The company averaged 104 operated and 60 nonoperated rigs in 2009 and drilled 1,148 gross operated and 1,126 gross nonoperated wells.

Chesapeake plans to average 32 rigs in 2010 to drill 175 wells in the Marcellus shale, where it currently runs 24 operated rigs. Land position is 1.6 million net acres in West Virginia, Pennsylvania, and New York for Chesapeake and a further 590,000 net acres for its partner, Statoil ASA.

Chesapeake has drilled and completed 56 operated horizontal Marcellus wells since Jan. 1, 2008, and its net production averaged 45 MMcfd of gas equivalent (MMcfed) in the 2009 fourth quarter. It plans to exit 2010 at 270 MMcfed (515 MMcfed gross operated) and 2011 at 450 MMcfed (855 MMcfed gross operated).

Chesapeake holds 535,000 net acres and its partner Plains Exploration & Production Co. owns a further 110,000 net acres in the Haynesville shale play, where the two have drilled and completed 150 Chesapeake-operated horizontal wells.

Chesapeake’s net Haynesville production is 375 MMcfed. The company operates 38 rigs and expects to average 41 rigs in 2010 to drill 200 net wells. Chesapeake expects to exit 2010 at 640 MMcfed (970 MMcfed gross operated) and 2011 at 810 MMcfed (1.23 bcfd of gas equivalent [bcfed] gross operated).

Chesapeake produces 340 MMcfed net in the Fayetteville shale play and expects to maintain 320 MMcfed (460 MMcfed gross operated) through the end of 2011.

It holds 455,000 net acres in the Fayetteville core area and expects to average 12 operated rigs in 2010 to drill 110 net wells with its partner, BP America Inc.

Chesapeake produces 515 MMcfed net (950 MMcfed gross operated) in the Fort Worth basin Barnett shale play and expects to end 2010 at 590 MMcfed net (1.12 bcfed gross operated) and 2011 at 665 MMcfed (1.26 bcfed gross operated).

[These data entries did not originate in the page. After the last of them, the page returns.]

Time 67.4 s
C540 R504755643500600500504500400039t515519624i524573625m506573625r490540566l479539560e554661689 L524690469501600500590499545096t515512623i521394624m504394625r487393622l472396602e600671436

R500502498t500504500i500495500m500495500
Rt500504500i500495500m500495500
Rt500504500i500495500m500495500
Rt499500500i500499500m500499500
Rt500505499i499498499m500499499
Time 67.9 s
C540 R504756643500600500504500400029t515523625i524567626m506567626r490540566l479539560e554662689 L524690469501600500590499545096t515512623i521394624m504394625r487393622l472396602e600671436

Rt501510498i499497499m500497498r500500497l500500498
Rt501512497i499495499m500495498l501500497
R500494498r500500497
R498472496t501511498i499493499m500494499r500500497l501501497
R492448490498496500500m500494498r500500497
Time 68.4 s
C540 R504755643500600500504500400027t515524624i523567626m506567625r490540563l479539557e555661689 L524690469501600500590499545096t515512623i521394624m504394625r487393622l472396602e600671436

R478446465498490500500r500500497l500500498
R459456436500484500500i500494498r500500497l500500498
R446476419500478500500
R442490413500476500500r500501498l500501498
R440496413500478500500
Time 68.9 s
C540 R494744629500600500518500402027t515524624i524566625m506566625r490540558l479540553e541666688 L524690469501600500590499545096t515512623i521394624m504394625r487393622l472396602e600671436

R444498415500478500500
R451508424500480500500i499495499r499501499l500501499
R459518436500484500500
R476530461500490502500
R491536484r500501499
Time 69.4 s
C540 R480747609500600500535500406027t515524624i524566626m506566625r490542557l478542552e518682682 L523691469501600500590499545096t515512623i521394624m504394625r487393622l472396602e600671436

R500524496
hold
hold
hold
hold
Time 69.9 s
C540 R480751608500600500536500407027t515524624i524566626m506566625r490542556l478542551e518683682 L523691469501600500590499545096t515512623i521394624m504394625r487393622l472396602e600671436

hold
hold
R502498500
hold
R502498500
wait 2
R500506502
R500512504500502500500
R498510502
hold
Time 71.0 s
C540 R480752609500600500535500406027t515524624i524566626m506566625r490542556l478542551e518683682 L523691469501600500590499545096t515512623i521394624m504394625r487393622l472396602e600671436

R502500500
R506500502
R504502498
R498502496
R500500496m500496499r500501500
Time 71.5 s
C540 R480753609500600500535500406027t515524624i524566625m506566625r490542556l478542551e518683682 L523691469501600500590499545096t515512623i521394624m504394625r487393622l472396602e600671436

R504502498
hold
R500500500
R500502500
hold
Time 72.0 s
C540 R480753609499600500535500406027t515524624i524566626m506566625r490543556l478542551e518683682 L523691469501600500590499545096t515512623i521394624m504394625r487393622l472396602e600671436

Chesapeake plans to operate 28 rigs to drill 300 net Barnett wells in 2010 on its 220,000 net acres with its partner, Total E&P USA Inc.

Chesapeake holds 120,000 net acres and produces 110 MMcfed net (200 MMcfed gross operated) in the Anadarko basin Colony Granite Wash play in Custer and Washita counties, Okla.

It plans to average seven rigs to drill 40 net wells this year and exit 2010 at 190 MMcfed net (350 MMcfed gross operated) and 2011 at 230 MMcfed net (420 MMcfed gross operated). Colony’s high oil and NGL content makes it the company’s second highest rate-of-return play.

The company holds 70,000 net acres in the Anadarko basin Texas Panhandle Granite Wash play in Hemphill, Wheeler, and Roberts counties in Texas. It plans to operate four rigs to drill 30 net wells and exit 2010 at 125 MMcfed net (180 MMcfed gross operated) and 2011 at 130 MMcfed net (185 MMcfed gross operated). This is the company’s highest rate-of-return play due to high oil and NGL content.

The company has used and developed reliable geologic and engineering technology to book proved undeveloped reserves more than one location from production in the Barnett and Fayetteville shales, as permitted by new federal regulations, but has booked only direct offset locations in all other asset areas.